Media Kampung – 08 April 2026 | BNPB mencatat banjir di Desa Tanah Abang, Kecamatan Mataraman, Kabupaten Banjar pada 6 April 2026, dengan ketinggian air mencapai 130 sentimeter, namun air mulai surut pada 7 April.

Menurut data BPBD Banjar, sebanyak 74 kepala keluarga atau sekitar 180 jiwa terdampak, sebagian besar mengungsi ke tempat penampungan sementara.

Petugas BNPB terus memantau situasi karena wilayah tersebut berada di dataran rendah, sehingga berpotensi kembali mengalami kenaikan air bila hujan deras atau limpahan dari daerah sekitarnya.

Pernyataan resmi Abdul Muhari, Kepala Pusat Data, Informasi, dan Komunikasi Kebencanaan BNPB, menegaskan bahwa pemantauan akan berlanjut hingga kondisi stabil.

Sementara di Jakarta, Menteri Perumahan dan Kawasan Permukiman Maruarar Sirait mengunjungi lahan milik KAI di kawasan Tanah Abang pada 5 April, dan mengunggah video kunjungan tersebut di akun Instagram resmi kementerian.

Dalam video, Maruarar berdialog dengan Direktur Utama KAI Bobby Rasyidin yang menyebutkan lahan tersebut kini dikuasai oleh organisasi masyarakat secara ilegal.

Maruarar menegaskan bahwa lahan adalah aset negara dan tidak boleh kalah dengan kelompok yang menduduki secara paksa, menambah tekanan pada pihak berwenang untuk menegakkan hukum.

Ketua Gerakan Rakyat Indonesia Bersatu (GRIB) Jaya, Hercules, menanggapi dengan menyatakan memiliki bukti lengkap kepemilikan, termasuk dokumen Hak Pengelolaan Lahan (HPL) yang menurutnya sah.

Kedua tokoh saling menghormati pandangan masing-masing, namun perbedaan tetap ada; Maruarar menekankan rencana pembangunan 1.000 unit rumah rakyat di lahan tersebut sebagai bagian dari percepatan penyediaan hunian terjangkau.

PT Astra International menyatakan kesiapan mendukung proyek melalui skema CSR, sambil menegaskan bahwa status lahan tetap milik negara.

Sengketa lahan ini muncul di tengah tekanan perumahan rendah di Jakarta, dengan Tanah Abhang menjadi titik fokus karena lokasinya yang strategis dan nilai ekonominya.

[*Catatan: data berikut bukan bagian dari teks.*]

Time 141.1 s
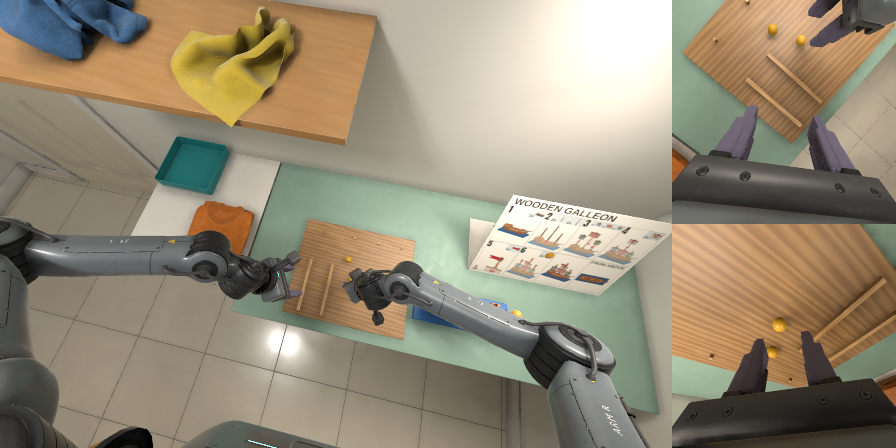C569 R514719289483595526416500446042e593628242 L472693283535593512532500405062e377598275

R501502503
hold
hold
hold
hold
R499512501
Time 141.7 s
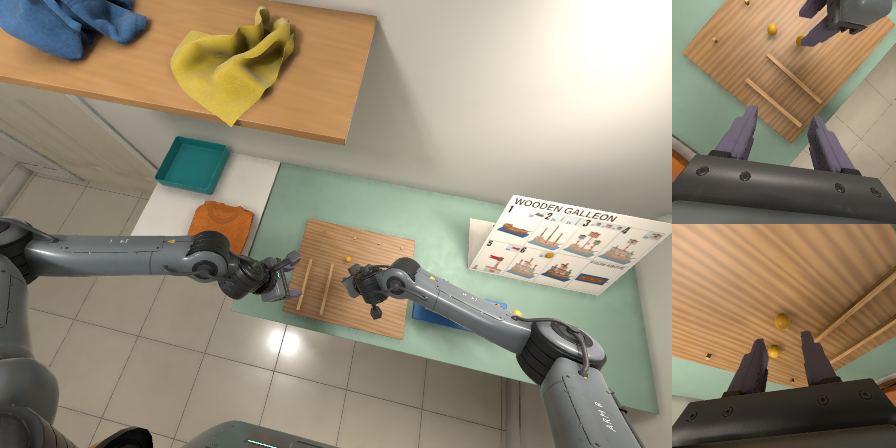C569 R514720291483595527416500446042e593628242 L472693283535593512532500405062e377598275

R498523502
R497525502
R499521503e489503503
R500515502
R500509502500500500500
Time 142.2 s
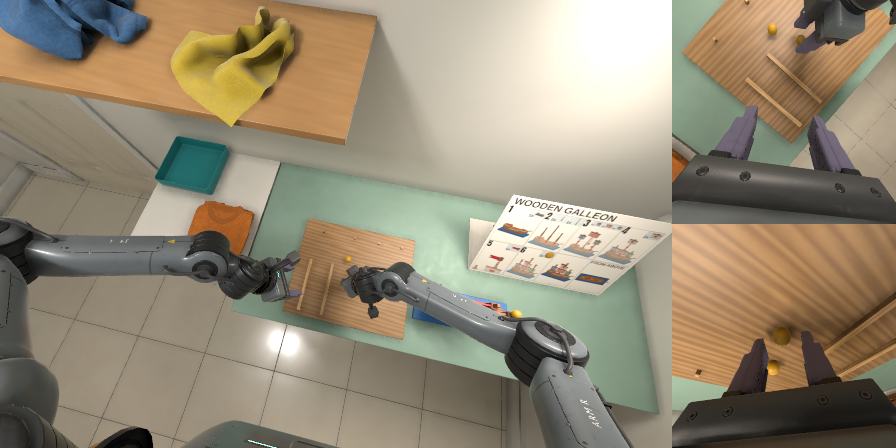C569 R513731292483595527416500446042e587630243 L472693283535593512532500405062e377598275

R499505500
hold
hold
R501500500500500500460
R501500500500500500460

Pemerintah pusat melalui BNPB dan Kementerian PKP menanggapi dua isu berbeda namun penting bagi masyarakat, menekankan koordinasi lintas lembaga.

Di Kalimantan Selatan, warga desa Tanah Abang diminta tetap waspada terhadap potensi banjir kembali, terutama bila musim hujan intensif.

Kedua peristiwa menyoroti tantangan infrastruktur dan tata kelola lahan di Indonesia, menuntut sinergi antara aparat keamanan, penanggulangan bencana, dan pengelola aset negara untuk mencegah bencana dan memanfaatkan aset secara optimal.

Artikel ini dipublikasikan oleh Media Kampung.